Heisenberg-Kitaev physics in magnetic fields

Kitaev's bond-anisotropic spin model on the honeycomb lattice describes an exactly solvable quantum spin liquid with emergent gauge fields and fractionalized excitations. By now, a number of honeycomb-lattice magnets have been proposed to host sizeable Kitaev interactions, driven by strong spin-orbit coupling, among them Na₂IrO₃, α-Li₂IrO₃, and α-RuCl₃. Given the strong spin anisotropies, their response to applied magnetic fields is particularly rich. In this talk, I will describe the behavior of the relevant Heisenberg-Kitaev models and their extensions in applied field, with focus on field-induced exotic phases and their experimental signatures. I will also discuss phases of the hyperhoneycomb-lattice extended Kitaev models relevant for β-Li₂IrO₃ and a mapping connecting them to their two-dimensional counterparts.   
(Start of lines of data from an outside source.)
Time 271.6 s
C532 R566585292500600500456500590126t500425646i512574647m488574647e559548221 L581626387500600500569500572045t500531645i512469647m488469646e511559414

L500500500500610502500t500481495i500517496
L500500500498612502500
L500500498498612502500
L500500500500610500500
Emergence of a field-driven U(1) spin liquid in spin-1 Kitaev systems

Recent proposals for spin-1 Kitaev materials, such as Na3Ni2SbO6, have shown that these compounds naturally realize antiferromagentic (AFM) Kitaev couplings. Interest in such AFM Kitaev systems has recently sparked by the observation of a transition to a gapless U(1) spin liquid at intermediate field strengths in the AFM spin-1/2 Kitaev model. However, all known spin-1/2 Kitaev materials exhibit ferromagnetic bond-directional exchanges. Here we discuss the physics of the spin-1 Kitaev model in a magnetic field and show, by extensive numerical analysis, that for AFM couplings it exhibits an extended gapless U(1) quantum spin liquid at intermediate field strengths. The close analogy to its spin-1/2 counterpart suggests that this gapless spin liquid exhibits a spinon Fermi surface.   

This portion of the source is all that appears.